- Location of Longview Heights, Washington
- Coordinates: 46°10′50″N 122°59′15″W﻿ / ﻿46.18056°N 122.98750°W
- Country: United States
- State: Washington
- County: Cowlitz

Area
- • Total: 4.3 sq mi (11.1 km^{2})
- • Land: 4.2 sq mi (11.0 km^{2})
- • Water: 0.0 sq mi (0.1 km^{2})
- Elevation: 869 ft (265 m)

Population (2020)
- • Total: 4,033
- • Density: 940/sq mi (360/km^{2})
- Time zone: UTC-8 (Pacific (PST))
- • Summer (DST): UTC-7 (PDT)
- FIPS code: 53-40270
- GNIS feature ID: 2408128

= Longview Heights, Washington =

Longview Heights is a census-designated place (CDP) in Cowlitz County, Washington, United States. The population was 4,033 at the 2020 Census. The CDP is known locally as Columbia Heights.

==Geography==

According to the United States Census Bureau, the CDP has a total area of 4.3 square miles (11.1 km^{2}), of which, 4.2 square miles (11.0 km^{2}) of it is land and 0.04 square miles (0.1 km^{2}) of it (0.93%) is water.

==Demographics==
As of the census of 2000, there were 3,513 people, 1,320 households, and 1,028 families residing in the CDP. The population density was 827.5 people per square mile (319.1/km^{2}). There were 1,401 housing units at an average density of 330.0/sq mi (127.3/km^{2}). The racial makeup of the CDP was 95.16% White, 0.40% African American, 0.94% Native American, 1.42% Asian, 0.09% Pacific Islander, 0.43% from other races, and 1.57% from two or more races. Hispanic or Latino of any race were 1.79% of the population.

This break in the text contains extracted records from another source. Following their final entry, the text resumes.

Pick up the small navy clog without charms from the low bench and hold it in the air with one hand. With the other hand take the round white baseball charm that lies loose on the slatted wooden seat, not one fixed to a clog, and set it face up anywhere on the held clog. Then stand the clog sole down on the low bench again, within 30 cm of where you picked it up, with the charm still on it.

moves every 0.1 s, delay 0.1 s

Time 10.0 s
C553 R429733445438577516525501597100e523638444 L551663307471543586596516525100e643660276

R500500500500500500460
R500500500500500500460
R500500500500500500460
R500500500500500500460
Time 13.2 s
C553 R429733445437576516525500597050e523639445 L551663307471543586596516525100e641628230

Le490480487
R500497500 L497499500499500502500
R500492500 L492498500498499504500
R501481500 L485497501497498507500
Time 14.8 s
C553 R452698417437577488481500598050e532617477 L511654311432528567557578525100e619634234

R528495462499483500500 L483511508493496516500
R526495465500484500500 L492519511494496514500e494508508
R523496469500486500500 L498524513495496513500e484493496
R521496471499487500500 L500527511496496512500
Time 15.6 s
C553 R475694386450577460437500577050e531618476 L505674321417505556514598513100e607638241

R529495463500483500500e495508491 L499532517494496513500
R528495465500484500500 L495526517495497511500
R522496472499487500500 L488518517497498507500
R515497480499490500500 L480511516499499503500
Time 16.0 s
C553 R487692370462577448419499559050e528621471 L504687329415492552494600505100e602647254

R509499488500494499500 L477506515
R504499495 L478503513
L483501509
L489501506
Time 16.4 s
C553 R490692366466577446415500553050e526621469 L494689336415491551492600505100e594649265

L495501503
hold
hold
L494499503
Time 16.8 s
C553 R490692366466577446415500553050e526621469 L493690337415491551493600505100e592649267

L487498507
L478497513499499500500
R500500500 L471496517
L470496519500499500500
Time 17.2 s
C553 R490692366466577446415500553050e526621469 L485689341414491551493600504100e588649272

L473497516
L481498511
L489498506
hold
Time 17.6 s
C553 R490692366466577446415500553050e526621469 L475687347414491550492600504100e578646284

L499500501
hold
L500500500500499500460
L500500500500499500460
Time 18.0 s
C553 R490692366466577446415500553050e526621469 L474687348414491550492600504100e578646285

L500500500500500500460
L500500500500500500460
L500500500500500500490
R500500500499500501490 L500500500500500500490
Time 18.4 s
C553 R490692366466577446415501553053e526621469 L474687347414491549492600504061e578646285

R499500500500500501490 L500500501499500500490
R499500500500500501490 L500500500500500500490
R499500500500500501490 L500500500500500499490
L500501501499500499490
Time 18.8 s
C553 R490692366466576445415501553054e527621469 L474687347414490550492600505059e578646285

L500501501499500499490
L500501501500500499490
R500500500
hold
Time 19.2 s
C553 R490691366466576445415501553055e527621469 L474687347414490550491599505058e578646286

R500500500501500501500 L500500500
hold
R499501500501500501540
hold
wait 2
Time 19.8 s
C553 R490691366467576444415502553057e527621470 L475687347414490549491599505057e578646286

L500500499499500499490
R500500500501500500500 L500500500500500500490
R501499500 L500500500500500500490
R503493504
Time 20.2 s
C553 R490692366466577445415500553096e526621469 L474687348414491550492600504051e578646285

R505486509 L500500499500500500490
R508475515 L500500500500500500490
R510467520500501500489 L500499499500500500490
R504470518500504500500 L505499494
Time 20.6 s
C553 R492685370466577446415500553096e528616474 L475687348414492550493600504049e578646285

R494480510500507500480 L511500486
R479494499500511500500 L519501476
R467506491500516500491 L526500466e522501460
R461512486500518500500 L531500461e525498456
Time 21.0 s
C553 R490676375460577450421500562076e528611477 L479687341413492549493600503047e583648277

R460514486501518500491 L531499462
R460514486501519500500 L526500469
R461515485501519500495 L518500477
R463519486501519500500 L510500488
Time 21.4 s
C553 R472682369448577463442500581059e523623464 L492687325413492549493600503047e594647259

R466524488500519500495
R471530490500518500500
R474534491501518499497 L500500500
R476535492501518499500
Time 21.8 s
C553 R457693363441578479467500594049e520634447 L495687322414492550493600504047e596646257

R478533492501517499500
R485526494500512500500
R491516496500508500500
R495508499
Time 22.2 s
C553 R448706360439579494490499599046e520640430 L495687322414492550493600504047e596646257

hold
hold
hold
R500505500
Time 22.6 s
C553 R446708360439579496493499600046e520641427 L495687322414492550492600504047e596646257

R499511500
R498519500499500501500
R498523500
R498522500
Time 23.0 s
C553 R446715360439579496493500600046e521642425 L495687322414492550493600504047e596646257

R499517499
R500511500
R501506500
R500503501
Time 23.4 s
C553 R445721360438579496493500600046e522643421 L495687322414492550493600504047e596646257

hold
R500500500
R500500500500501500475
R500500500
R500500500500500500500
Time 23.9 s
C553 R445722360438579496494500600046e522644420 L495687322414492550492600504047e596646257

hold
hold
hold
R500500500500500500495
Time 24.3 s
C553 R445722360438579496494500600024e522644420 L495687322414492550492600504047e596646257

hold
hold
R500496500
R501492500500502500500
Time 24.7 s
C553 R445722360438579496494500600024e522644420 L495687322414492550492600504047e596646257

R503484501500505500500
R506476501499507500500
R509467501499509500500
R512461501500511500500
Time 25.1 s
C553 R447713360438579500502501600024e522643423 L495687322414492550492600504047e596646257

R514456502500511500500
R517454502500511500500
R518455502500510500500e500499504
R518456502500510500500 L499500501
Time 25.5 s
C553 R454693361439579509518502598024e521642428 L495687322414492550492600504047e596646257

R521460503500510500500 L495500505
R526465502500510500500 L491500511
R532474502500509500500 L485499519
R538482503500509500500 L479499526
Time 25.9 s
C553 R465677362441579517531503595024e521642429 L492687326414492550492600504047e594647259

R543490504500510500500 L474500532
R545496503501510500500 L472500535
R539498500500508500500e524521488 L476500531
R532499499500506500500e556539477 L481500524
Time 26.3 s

There were 1,320 households, out of which 34.4% had children under the age of 18 living with them, 66.4% were married couples living together, 7.4% had a female householder with no husband present, and 22.1% were non-families. 16.7% of all households were made up of individuals, and 4.8% had someone living alone who was 65 years of age or older. The average household size was 2.66 and the average family size was 2.98.

In the CDP, the age distribution of the population shows 26.1% under the age of 18, 8.2% from 18 to 24, 26.2% from 25 to 44, 28.7% from 45 to 64, and 10.9% who were 65 years of age or older. The median age was 39 years. For every 100 females, there were 101.4 males. For every 100 females age 18 and over, there were 99.2 males.

The median income for a household in the CDP was $48,802, and the median income for a family was $52,794. Males had a median income of $42,139 versus $24,857 for females. The per capita income for the CDP was $21,262. About 2.6% of families and 3.4% of the population were below the poverty line, including 6.1% of those under age 18 and none of those age 65 or over.